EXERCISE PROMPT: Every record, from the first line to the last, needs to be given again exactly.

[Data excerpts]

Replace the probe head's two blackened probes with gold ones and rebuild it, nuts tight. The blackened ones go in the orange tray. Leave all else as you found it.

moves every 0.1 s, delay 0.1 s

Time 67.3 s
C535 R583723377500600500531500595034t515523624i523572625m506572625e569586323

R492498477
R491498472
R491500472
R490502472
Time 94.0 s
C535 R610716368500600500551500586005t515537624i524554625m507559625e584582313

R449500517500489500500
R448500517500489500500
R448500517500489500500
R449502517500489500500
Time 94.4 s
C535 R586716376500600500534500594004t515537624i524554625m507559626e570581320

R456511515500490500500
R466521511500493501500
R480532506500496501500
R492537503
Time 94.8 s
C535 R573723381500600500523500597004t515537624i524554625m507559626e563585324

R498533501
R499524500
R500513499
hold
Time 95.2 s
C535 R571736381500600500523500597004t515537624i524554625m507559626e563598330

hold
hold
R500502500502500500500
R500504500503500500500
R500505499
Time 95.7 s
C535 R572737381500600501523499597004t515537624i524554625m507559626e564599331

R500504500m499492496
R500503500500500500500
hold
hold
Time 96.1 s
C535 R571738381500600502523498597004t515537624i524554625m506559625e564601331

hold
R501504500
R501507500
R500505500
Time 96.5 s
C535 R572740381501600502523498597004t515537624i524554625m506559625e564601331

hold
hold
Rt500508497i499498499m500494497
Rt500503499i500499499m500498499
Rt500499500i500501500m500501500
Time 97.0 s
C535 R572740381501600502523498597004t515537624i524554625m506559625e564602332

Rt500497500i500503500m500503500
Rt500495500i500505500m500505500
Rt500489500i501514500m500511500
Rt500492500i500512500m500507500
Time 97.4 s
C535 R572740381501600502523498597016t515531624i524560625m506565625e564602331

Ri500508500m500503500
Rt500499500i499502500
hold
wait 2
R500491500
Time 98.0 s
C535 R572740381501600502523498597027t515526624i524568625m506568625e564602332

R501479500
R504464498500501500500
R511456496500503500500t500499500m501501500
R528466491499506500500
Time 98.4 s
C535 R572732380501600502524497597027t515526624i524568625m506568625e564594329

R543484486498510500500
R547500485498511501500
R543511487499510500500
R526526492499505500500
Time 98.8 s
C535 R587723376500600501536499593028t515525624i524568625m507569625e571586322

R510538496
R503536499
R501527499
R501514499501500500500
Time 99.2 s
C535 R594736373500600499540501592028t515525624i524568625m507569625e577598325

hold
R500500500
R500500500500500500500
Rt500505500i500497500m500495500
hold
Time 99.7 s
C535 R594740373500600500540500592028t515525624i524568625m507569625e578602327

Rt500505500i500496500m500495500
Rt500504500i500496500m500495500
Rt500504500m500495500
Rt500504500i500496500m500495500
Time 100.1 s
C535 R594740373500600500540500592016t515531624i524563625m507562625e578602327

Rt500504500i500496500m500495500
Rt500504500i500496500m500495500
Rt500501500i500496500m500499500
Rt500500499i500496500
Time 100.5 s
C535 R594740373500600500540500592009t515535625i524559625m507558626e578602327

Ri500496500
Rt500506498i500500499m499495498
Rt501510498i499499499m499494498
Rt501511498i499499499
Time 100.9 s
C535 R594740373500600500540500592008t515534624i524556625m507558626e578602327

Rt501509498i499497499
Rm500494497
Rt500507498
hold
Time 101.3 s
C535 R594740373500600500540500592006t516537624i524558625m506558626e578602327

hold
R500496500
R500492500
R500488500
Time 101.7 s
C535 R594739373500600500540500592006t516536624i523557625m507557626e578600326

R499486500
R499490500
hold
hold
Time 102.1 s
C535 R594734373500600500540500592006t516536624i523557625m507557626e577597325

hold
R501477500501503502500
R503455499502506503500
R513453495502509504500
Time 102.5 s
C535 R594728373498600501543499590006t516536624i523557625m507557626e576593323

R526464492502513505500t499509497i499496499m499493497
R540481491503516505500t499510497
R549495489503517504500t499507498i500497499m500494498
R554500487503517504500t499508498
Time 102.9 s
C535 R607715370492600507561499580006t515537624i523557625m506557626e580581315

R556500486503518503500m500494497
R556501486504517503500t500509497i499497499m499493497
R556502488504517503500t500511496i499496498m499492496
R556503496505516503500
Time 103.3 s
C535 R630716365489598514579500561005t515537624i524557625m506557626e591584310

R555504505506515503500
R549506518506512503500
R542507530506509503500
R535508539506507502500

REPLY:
Replace the probe head's two blackened probes with gold ones and rebuild it, nuts tight. The blackened ones go in the orange tray. Leave all else as you found it.

moves every 0.1 s, delay 0.1 s

Time 67.3 s
C535 R583723377500600500531500595034t515523624i523572625m506572625e569586323

R492498477
R491498472
R491500472
R490502472
Time 94.0 s
C535 R610716368500600500551500586005t515537624i524554625m507559625e584582313

R449500517500489500500
R448500517500489500500
R448500517500489500500
R449502517500489500500
Time 94.4 s
C535 R586716376500600500534500594004t515537624i524554625m507559626e570581320

R456511515500490500500
R466521511500493501500
R480532506500496501500
R492537503
Time 94.8 s
C535 R573723381500600500523500597004t515537624i524554625m507559626e563585324

R498533501
R499524500
R500513499
hold
Time 95.2 s
C535 R571736381500600500523500597004t515537624i524554625m507559626e563598330

hold
hold
R500502500502500500500
R500504500503500500500
R500505499
Time 95.7 s
C535 R572737381500600501523499597004t515537624i524554625m507559626e564599331

R500504500m499492496
R500503500500500500500
hold
hold
Time 96.1 s
C535 R571738381500600502523498597004t515537624i524554625m506559625e564601331

hold
R501504500
R501507500
R500505500
Time 96.5 s
C535 R572740381501600502523498597004t515537624i524554625m506559625e564601331

hold
hold
Rt500508497i499498499m500494497
Rt500503499i500499499m500498499
Rt500499500i500501500m500501500
Time 97.0 s
C535 R572740381501600502523498597004t515537624i524554625m506559625e564602332

Rt500497500i500503500m500503500
Rt500495500i500505500m500505500
Rt500489500i501514500m500511500
Rt500492500i500512500m500507500
Time 97.4 s
C535 R572740381501600502523498597016t515531624i524560625m506565625e564602331

Ri500508500m500503500
Rt500499500i499502500
hold
wait 2
R500491500
Time 98.0 s
C535 R572740381501600502523498597027t515526624i524568625m506568625e564602332

R501479500
R504464498500501500500
R511456496500503500500t500499500m501501500
R528466491499506500500
Time 98.4 s
C535 R572732380501600502524497597027t515526624i524568625m506568625e564594329

R543484486498510500500
R547500485498511501500
R543511487499510500500
R526526492499505500500
Time 98.8 s
C535 R587723376500600501536499593028t515525624i524568625m507569625e571586322

R510538496
R503536499
R501527499
R501514499501500500500
Time 99.2 s
C535 R594736373500600499540501592028t515525624i524568625m507569625e577598325

hold
R500500500
R500500500500500500500
Rt500505500i500497500m500495500
hold
Time 99.7 s
C535 R594740373500600500540500592028t515525624i524568625m507569625e578602327

Rt500505500i500496500m500495500
Rt500504500i500496500m500495500
Rt500504500m500495500
Rt500504500i500496500m500495500
Time 100.1 s
C535 R594740373500600500540500592016t515531624i524563625m507562625e578602327

Rt500504500i500496500m500495500
Rt500504500i500496500m500495500
Rt500501500i500496500m500499500
Rt500500499i500496500
Time 100.5 s
C535 R594740373500600500540500592009t515535625i524559625m507558626e578602327

Ri500496500
Rt500506498i500500499m499495498
Rt501510498i499499499m499494498
Rt501511498i499499499
Time 100.9 s
C535 R594740373500600500540500592008t515534624i524556625m507558626e578602327

Rt501509498i499497499
Rm500494497
Rt500507498
hold
Time 101.3 s
C535 R594740373500600500540500592006t516537624i524558625m506558626e578602327

hold
R500496500
R500492500
R500488500
Time 101.7 s
C535 R594739373500600500540500592006t516536624i523557625m507557626e578600326

R499486500
R499490500
hold
hold
Time 102.1 s
C535 R594734373500600500540500592006t516536624i523557625m507557626e577597325

hold
R501477500501503502500
R503455499502506503500
R513453495502509504500
Time 102.5 s
C535 R594728373498600501543499590006t516536624i523557625m507557626e576593323

R526464492502513505500t499509497i499496499m499493497
R540481491503516505500t499510497
R549495489503517504500t499507498i500497499m500494498
R554500487503517504500t499508498
Time 102.9 s
C535 R607715370492600507561499580006t515537624i523557625m506557626e580581315

R556500486503518503500m500494497
R556501486504517503500t500509497i499497499m499493497
R556502488504517503500t500511496i499496498m499492496
R556503496505516503500
Time 103.3 s
C535 R630716365489598514579500561005t515537624i524557625m506557626e591584310

R555504505506515503500
R549506518506512503500
R542507530506509503500
R535508539506507502500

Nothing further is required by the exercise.